OP: Our team is a group of carefully curated AI/ML, and data science experts with superior business problem-solving skills. A good candidate should have four main qualities:
- Drive and passion for creative problem solving
- Rigour for math and statistical skills
- Ability to translate the math into algorithms and efficient programs
- And good storytelling skills.
It is not necessary that one person has all the skills. The idea is to optimise the skill levels of the team portfolio. There should always be a lot of emphasis on creative problem-solving. In a B2B environment, the transactional data is hard to come by, as opposed to B2C where rich transactional datasets are available easily. The data we typically deal with is noisy and sparse. We need skills of re-defining the problem and the use of heuristics, as other traditional machine learning approaches fail.
Once a problem is framed, strong technical skills are required for implementation. We leverage Hadoop sitting beneath SAS, R, and Python to work through the enormous amounts of data and create analytical models. It is then made presentable and consumable for the client using visualisation tools like Tableau, Power BI, etc.
AIM: How is D&B’s analytics solutions different from others?
OP: Most companies in the analytics space are either service providers or software and technology providers. D&B, on the other hand, is a content provider along with deep B2B domain expertise. Let’s take the example of a consulting firm. The firm essentially has talented people with in-depth knowledge on how to solve a client’s problem. They go to the client and ask for their internal data in order to work on the problem. Their business model is talent arbitrage. However, at D&B, we bring our own data to the table and use it to solve a problem by fusing our data with the client’s data. This helps to derive richer and more actionable insights.

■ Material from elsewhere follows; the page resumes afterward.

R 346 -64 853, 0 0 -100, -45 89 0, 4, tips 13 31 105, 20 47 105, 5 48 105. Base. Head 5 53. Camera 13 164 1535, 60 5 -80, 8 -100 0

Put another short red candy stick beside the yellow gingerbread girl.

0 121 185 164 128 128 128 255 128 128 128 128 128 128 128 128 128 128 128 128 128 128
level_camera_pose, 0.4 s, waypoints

We have a program called Trade Exchange Program in which participating organisations share the payment patterns of their customers with us. With this proprietary information, we help clients improve their credit process by identifying which of their customers do not intend to pay on time. To elaborate further – if a customer is not paying one vendor on time but making timely payments to other vendors (who happen to be our program participants), it may imply an intent issue. To conclude, we bring rich content and the capability of coupling that with the client’s internal data to solve business problems.
AIM: How has the growth story been so far in India?

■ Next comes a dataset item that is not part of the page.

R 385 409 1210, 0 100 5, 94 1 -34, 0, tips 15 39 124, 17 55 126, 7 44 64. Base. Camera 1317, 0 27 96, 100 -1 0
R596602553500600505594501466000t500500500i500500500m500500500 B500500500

OP: We have tasted early success with Analytics, especially in telecom, finance and IT companies. The focus is on increasing the quality of discussions by changing the dialogue from data to actionable insights. We want to shape how data flows within an organisation and the decisions it impacts. The idea is to constantly be on the lookout for more creative use cases where our content can be leveraged to solve wider problems for our clients.

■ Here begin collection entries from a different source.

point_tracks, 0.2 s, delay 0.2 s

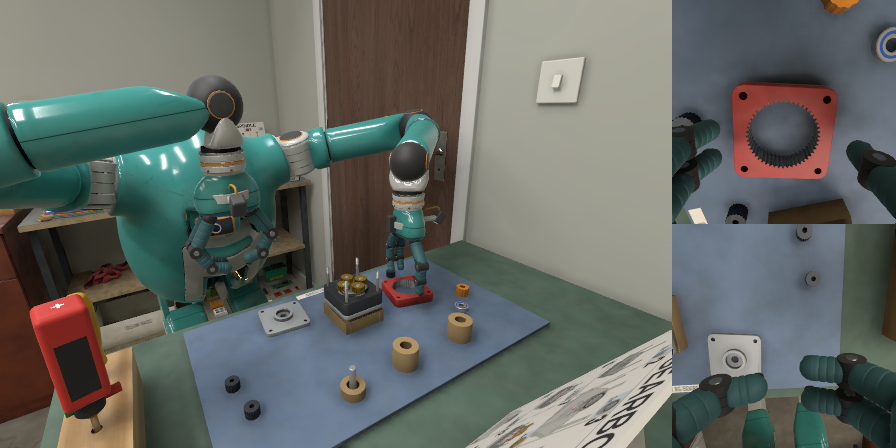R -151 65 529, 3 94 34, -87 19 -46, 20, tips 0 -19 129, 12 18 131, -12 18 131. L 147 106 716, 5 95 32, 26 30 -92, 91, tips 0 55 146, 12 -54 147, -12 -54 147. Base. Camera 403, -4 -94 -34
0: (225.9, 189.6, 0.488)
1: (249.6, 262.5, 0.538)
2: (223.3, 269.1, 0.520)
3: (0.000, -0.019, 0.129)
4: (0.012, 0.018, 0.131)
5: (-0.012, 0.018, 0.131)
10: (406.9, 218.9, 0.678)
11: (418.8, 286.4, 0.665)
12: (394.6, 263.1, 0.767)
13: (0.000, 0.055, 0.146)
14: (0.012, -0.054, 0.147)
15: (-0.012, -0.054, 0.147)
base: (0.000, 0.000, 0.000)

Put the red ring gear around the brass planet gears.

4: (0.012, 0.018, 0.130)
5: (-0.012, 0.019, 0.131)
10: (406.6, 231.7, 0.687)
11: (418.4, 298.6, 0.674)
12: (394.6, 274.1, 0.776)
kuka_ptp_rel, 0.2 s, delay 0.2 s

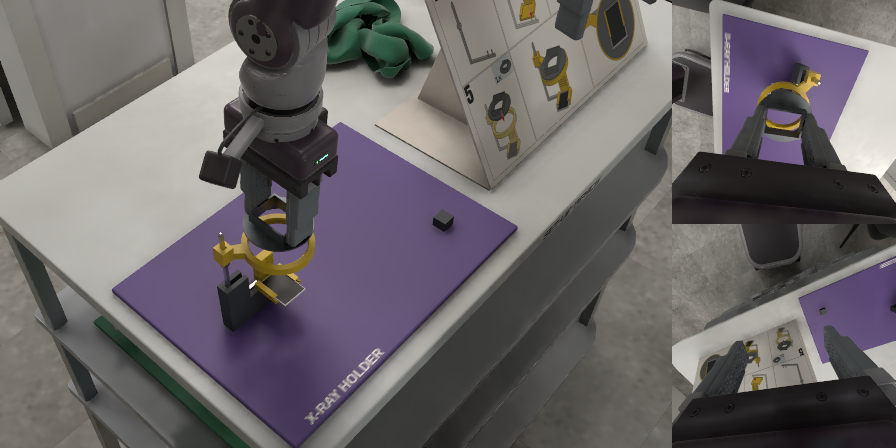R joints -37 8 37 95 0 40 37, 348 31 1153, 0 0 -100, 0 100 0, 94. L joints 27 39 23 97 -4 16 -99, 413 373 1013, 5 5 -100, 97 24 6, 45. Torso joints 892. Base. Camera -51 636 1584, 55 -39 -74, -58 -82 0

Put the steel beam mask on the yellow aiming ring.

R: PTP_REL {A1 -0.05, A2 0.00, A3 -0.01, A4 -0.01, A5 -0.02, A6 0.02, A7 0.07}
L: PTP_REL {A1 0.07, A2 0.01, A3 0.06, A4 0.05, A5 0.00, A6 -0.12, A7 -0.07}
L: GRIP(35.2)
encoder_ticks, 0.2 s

AIM: What kind of challenges are customers today looking to overcome with analytics solutions?
OP: Consolidation of information is one of the biggest challenges in India. Most organisations grapple with leveraging internal data systems. With the NBFC crisis at hand, there is a massive need to implement the RBI mandate for Early Warning Systems. PSU Leaders in the banking sector are working on consolidation and getting a unified view of the financial health of its borrowers from information that they gather through stock audits, follow up financial reports, etc. On top of this information, they are required to overlay an external view from multiple sources such as CIBIL, CRILC, Tax Regulatory bodies, etc. We see significant movement in financial institutions to get their data foundation ready for the next wave of growth in order to cater to the underserved MSME market.
On the sales and marketing front, most companies that we currently working with, such as telecom and IT, are seeking to improve their CRM systems through a unified view of data, and enriching their information with analytics infused data elements. This would help them with better segmentation and prospecting, which in turn will enhance their customer lifetime value. This unified view improves alignment between Sales and Marketing functions and serves as a single source of truth.